Spank That Pudding

An ongoing evolutionary collaborative free-range Atkin's friendly, wardrobe malfunction-free, literary blog. Tastes like chicken, smells like pennies, thinks like Sloths. Hand me your cash, we need an editor.


Pardon me, I beg of a full glorbitudinal terpitude ...

g_a_w_k: For some unfair reason, I had already told her that I wanted her to rape the grotesque word choice of the smut and re-purpose it for literary gain, when she quickly balked at my suggestion to become more involved in the prospects of becoming a writer.......
wonderbritches: I grabbed her and bent her over the desk and told her to "Relax, I'll drive"
g_a_w_k: She sensed that I had a driving curiosity for her prose...and a hankering to run a few errands - it was time to exit this popsicle shack of a hotdog stand when she asked for her purse and the set of keys for my Pontiac Fiero......
wonderbritches: so what if the Fiero was a rusted out bucket of bolts that blelched black clouds of exhaust that were environmentally harmful and more noxious than secondhand, cancer causing tobacco smoke, the thing would get her to the KwikyMart to pick up tampons and a cherry slushie.
g_a_w_k: Before I inquired Calmetta about the need for going to the store to get plugs and hydration, I candidly asked her what her name really meant.
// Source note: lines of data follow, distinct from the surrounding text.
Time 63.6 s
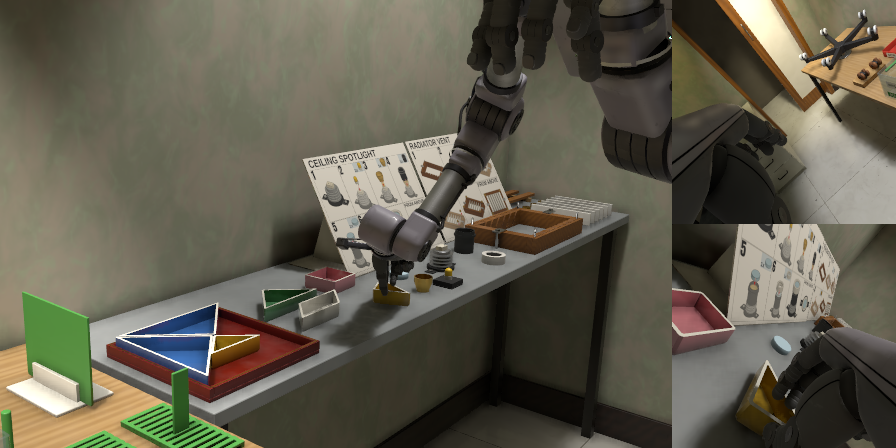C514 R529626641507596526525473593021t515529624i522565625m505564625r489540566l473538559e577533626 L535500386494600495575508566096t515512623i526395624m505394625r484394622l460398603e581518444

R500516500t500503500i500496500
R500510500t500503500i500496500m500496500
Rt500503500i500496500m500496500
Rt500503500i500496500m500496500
Her hair flippantly flapped her cheeks and caused her to casually chew on the redness of the strands.....she replied....
wonderbritches: "I have no feckin idea, my mom was still cranked on the crap they gave her to make the pain of pushing a bowling ball out a hole the size of a lemon go away when they asked her for a name." She had asked her mother about the name and her mother gave no reasonable excuse for the random act of malicious naming...
g_a_w_k: .....and the fact that my father loved to drink bloody marys - but he prefered making them with Clamato...a strange mix of spicey tomato juice and clam juice. I never understood that. But he was a sweet man, despite all the mutiple flaws as a floor manager for the OB factory outside Taladega (sp?), Florida where he used to skip out on his lunch breaks to watch NASCAR........
wonderbritches: so unfortunate the accident in which he died, a cotton dust explosion at the factory, horrible. She pulled herself out of her thoughts and asked him "Why did you want to know?"....
g_a_w_k: Brisbane wondered to himself how narrowly it took her father to extract himself from the explosion, completely bloodied, and worried about the toxicity and shock of the explosion - but from what Calmetta later described as pure fancifull full-bodied escape - her father later succumbed to a massive heart attack from the splendor of his sheer willingness to work for a woman-owned company. Brisbane wondered how it was possible for Calmetta's father to burst into such a marginalized role as a manager in the company - such a role model.......
wonderbritches: "Yo....Earth to Brisbane!" she snapped her fingers loudly an inch from his nose then waved her hand in front of him "Come back to Earth, Spandex Space Cadet, I asked you a question. Why the interest in the meaning of my name? AND...why the sudden interest in my literary droppings?"....
g_a_w_k: Brisbane stared off into space for a moment to gather his scattered thoughts of his Geico car insurance payment and if he applied the appropriate sunscreen, then he replied with a raspy Johnny Depp gurgle of a hacking phlegm glatch "Honey, I'm really unsure - I seem to know everything about you, except for your name. I know when you sleep, I know when you pet your cat, I know when you yawn, I know when you eat Jiff peanutbutter on cheap Ritz cracker knockoffs....I just like the etemological stylings of Ms Carlotta - I just wanna know who SHE is.....
wonderbritches: She cut him off. "Woah, hold up Mr. Creepy McStalker!" She gave him the stink eye and advanced menacingly towards him with his keys brandished as a weapon."It all fits....you're the spandex panty bandit! You were the one that stole my whities, and you bugged my apartment didnt you?".....
g_a_w_k: Caught in a gasp of denial, Brisbane suddenly horked a full snatch of glorbitudinal terpitude "I, I, I am NOT the neoprene lycra-hybrid microfiber undergarment nabber! I have no such means to heist such a beautiful deicate object of such affection. In no way am I guilty of such attrocious and unfounded behaviour. Please search my quarters to see that I am in no way in out of character of such the gentleman that I am!".......
wonderbritches: She backed off a bit and glared..."Then how do you know when I pet my pussy?"...
g_a_w_k: Poor Brisbane's face turned a bright shade of alizarin crimson while a pale ochre foam spittle edged the right side of his menacing grin "Darling, I beg of you - pardon me for saying that you have such a nice cat ..."

1 Responses to “”

  1. # Blogger Steve Moser

    Nice literary jazz! I especially appreciate the coining of terms. Glatch and gorbitudinal are two of my favorites.

    But you stopped -or edited - just when it was getting good.

    Now I think I'll go labule myself. Thanks for the inspiration.